If you have the "hlsearch" and "incsearch" option on, Vim will evaluate your regex and highlight matches as you type it out.

Well you just made my life a little better
posted by PMdixon at 6:14 AM on August 25, 2018

I've had to use regexes in a couple of Oracle stored procedures in the last year. Both times I've left the room, spun around three times, spit, and cursed before pushing my changes.

So far nothing's broken.
posted by Mr. Bad Example at 6:28 AM on August 25, 2018 [1 favorite]

you can't tweak a regex expression

You can though! That's why up above I sang the virtues of multiline / verbose regular expressions and named capture groups. Compare these two regexps for matching input like 3:5 and 4.9:

(\d+)?(([\-:])(\d+)?)?

 (?P<start>   \d+   )?     # numbers
(  (?P<sep>   [\-:] )      # separator
   (?P<end>   \d+   )?     # numbers
)?                         # final sep+numbers optional

They match the exact same text. I sure would prefer to maintain the second instead of the first though.

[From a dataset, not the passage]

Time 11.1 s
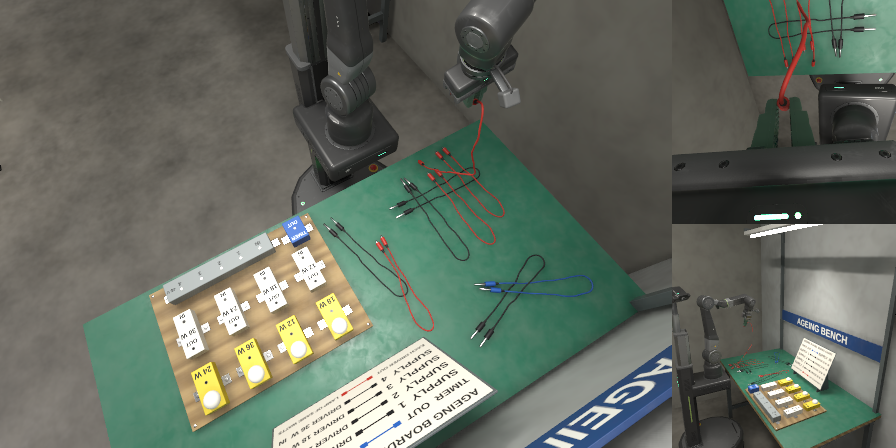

The named groups make it crystal clear what the values you're extracting are, particularly in the code below which can reference things like m.group('start'). The white space groups the components of the regex structurally. And the comments hold your hand all the way through. (Maybe a little too much in this case, but they are invaluable when matching something more complex than \d+)
posted by Nelson at 7:16 AM on August 25, 2018 [6 favorites]

It's hard to overstate how much surface area PCRE* has, compared to POSIX and other simpler regex flavors/dialects.

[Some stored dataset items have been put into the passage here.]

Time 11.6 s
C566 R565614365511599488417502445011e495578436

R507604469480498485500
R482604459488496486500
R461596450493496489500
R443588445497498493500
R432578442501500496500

There's a lot of research about converting regular expressions to NFAs (non-deterministic finite automata) and then to DFAs (deterministic finite automata) -- converting the regex to a format where the computer can look at each input character once and update its state (its key into a table of what to match next), without spending time on any other decisions along the way. Many PCRE extensions make it much harder, or outright impossible, to do this conversion.

In the best case, the regex can still be converted to an NFA: they're non-deterministic because the regex engine needs to either choose between possible options (and if it hits a dead end, backtrack and try the others), or branch off and handle multiple different matches-in-progress at once, possibly coordinating a whole crowd.

Many of the extensions can't be expressed in an NFA at all, so the engine does something ad hoc instead. This can combine badly with other extensions and become a Denial-of-service attack vector. (You can see this in the tool: it's not hard to write a regex that gets "engine error" or "catastrophic backtracking", because they're carefully limiting resource usage.)

A lot of these extensions could be handled easily by a parser -- they don't fit what automata theory supports at all, but PCRE is the ultimate triumph of scope creep over theory and good taste.

If you want to learn more, Russ Cox has a great series of posts about implementing regular expression matching, and in particular, why backtracking is dangerous. (I think many of the languages listed have switched over since; it's from 2007.)

* Also, PCRE stands for *Perl*-Compabitle Regular expressions; the "(php)" is probably just a clue for people looking for their regex flavor by language name, because that's how the other flavors are categorized.
posted by silentbicycle at 6:09 AM on August 26, 2018 [4 favorites]

I think many of the languages listed have switched over since; it's from 2007.

At least Java, Perl, Python, .Net, and PRCE still allow back-references; so they still have a backtracking algorithm as part of the matching. One could handle this by using backtracking only when it is needed, but I think this is not done. Instead, the suggestion is to use a specialized library for those cases (like RE2).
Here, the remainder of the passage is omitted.